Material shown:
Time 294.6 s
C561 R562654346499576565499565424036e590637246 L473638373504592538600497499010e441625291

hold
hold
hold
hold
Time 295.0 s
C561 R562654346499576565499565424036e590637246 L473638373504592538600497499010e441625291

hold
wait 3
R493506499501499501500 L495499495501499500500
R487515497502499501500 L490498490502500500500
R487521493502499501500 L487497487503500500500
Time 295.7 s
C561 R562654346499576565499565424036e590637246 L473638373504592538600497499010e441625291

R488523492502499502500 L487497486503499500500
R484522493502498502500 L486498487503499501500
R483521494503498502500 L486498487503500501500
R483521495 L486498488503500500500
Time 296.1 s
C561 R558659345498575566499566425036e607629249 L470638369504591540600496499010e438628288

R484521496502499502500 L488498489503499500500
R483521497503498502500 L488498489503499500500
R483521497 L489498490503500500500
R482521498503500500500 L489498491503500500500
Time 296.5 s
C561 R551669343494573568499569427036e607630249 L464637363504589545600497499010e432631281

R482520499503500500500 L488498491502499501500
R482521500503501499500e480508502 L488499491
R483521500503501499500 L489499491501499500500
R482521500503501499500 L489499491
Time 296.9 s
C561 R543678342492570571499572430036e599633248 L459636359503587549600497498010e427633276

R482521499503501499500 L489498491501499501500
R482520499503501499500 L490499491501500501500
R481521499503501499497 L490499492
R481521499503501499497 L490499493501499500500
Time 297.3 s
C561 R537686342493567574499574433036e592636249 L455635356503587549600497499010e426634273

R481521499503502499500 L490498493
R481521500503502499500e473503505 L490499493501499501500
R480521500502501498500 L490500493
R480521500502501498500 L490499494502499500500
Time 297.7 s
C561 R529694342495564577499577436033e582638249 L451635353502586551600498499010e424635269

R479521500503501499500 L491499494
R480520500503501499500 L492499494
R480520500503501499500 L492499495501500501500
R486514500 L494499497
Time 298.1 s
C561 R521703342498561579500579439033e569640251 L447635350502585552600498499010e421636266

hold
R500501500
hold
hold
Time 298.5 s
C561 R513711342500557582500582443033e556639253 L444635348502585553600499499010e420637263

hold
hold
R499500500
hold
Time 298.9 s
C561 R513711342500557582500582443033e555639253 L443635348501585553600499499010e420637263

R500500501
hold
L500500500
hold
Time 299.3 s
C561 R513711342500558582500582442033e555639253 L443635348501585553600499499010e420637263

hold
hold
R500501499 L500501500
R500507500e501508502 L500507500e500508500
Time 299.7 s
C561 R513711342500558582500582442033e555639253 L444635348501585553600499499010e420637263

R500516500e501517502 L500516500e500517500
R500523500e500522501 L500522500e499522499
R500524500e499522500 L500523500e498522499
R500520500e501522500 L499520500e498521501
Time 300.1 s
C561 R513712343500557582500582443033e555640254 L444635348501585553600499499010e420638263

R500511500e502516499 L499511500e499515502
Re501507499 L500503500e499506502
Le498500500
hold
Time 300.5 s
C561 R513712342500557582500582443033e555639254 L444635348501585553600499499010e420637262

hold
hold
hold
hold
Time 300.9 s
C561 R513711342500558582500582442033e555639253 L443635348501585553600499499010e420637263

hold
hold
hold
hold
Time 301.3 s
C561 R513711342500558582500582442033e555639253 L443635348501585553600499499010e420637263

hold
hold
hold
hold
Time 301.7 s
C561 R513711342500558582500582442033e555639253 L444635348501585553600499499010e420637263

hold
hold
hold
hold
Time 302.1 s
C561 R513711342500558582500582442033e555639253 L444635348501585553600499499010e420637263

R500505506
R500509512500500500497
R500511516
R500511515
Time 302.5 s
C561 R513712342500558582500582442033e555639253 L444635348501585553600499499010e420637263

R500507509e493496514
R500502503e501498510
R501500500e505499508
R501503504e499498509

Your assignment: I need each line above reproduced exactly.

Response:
Time 294.6 s
C561 R562654346499576565499565424036e590637246 L473638373504592538600497499010e441625291

hold
hold
hold
hold
Time 295.0 s
C561 R562654346499576565499565424036e590637246 L473638373504592538600497499010e441625291

hold
wait 3
R493506499501499501500 L495499495501499500500
R487515497502499501500 L490498490502500500500
R487521493502499501500 L487497487503500500500
Time 295.7 s
C561 R562654346499576565499565424036e590637246 L473638373504592538600497499010e441625291

R488523492502499502500 L487497486503499500500
R484522493502498502500 L486498487503499501500
R483521494503498502500 L486498487503500501500
R483521495 L486498488503500500500
Time 296.1 s
C561 R558659345498575566499566425036e607629249 L470638369504591540600496499010e438628288

R484521496502499502500 L488498489503499500500
R483521497503498502500 L488498489503499500500
R483521497 L489498490503500500500
R482521498503500500500 L489498491503500500500
Time 296.5 s
C561 R551669343494573568499569427036e607630249 L464637363504589545600497499010e432631281

R482520499503500500500 L488498491502499501500
R482521500503501499500e480508502 L488499491
R483521500503501499500 L489499491501499500500
R482521500503501499500 L489499491
Time 296.9 s
C561 R543678342492570571499572430036e599633248 L459636359503587549600497498010e427633276

R482521499503501499500 L489498491501499501500
R482520499503501499500 L490499491501500501500
R481521499503501499497 L490499492
R481521499503501499497 L490499493501499500500
Time 297.3 s
C561 R537686342493567574499574433036e592636249 L455635356503587549600497499010e426634273

R481521499503502499500 L490498493
R481521500503502499500e473503505 L490499493501499501500
R480521500502501498500 L490500493
R480521500502501498500 L490499494502499500500
Time 297.7 s
C561 R529694342495564577499577436033e582638249 L451635353502586551600498499010e424635269

R479521500503501499500 L491499494
R480520500503501499500 L492499494
R480520500503501499500 L492499495501500501500
R486514500 L494499497
Time 298.1 s
C561 R521703342498561579500579439033e569640251 L447635350502585552600498499010e421636266

hold
R500501500
hold
hold
Time 298.5 s
C561 R513711342500557582500582443033e556639253 L444635348502585553600499499010e420637263

hold
hold
R499500500
hold
Time 298.9 s
C561 R513711342500557582500582443033e555639253 L443635348501585553600499499010e420637263

R500500501
hold
L500500500
hold
Time 299.3 s
C561 R513711342500558582500582442033e555639253 L443635348501585553600499499010e420637263

hold
hold
R500501499 L500501500
R500507500e501508502 L500507500e500508500
Time 299.7 s
C561 R513711342500558582500582442033e555639253 L444635348501585553600499499010e420637263

R500516500e501517502 L500516500e500517500
R500523500e500522501 L500522500e499522499
R500524500e499522500 L500523500e498522499
R500520500e501522500 L499520500e498521501
Time 300.1 s
C561 R513712343500557582500582443033e555640254 L444635348501585553600499499010e420638263

R500511500e502516499 L499511500e499515502
Re501507499 L500503500e499506502
Le498500500
hold
Time 300.5 s
C561 R513712342500557582500582443033e555639254 L444635348501585553600499499010e420637262

hold
hold
hold
hold
Time 300.9 s
C561 R513711342500558582500582442033e555639253 L443635348501585553600499499010e420637263

hold
hold
hold
hold
Time 301.3 s
C561 R513711342500558582500582442033e555639253 L443635348501585553600499499010e420637263

hold
hold
hold
hold
Time 301.7 s
C561 R513711342500558582500582442033e555639253 L444635348501585553600499499010e420637263

hold
hold
hold
hold
Time 302.1 s
C561 R513711342500558582500582442033e555639253 L444635348501585553600499499010e420637263

R500505506
R500509512500500500497
R500511516
R500511515
Time 302.5 s
C561 R513712342500558582500582442033e555639253 L444635348501585553600499499010e420637263

R500507509e493496514
R500502503e501498510
R501500500e505499508
R501503504e499498509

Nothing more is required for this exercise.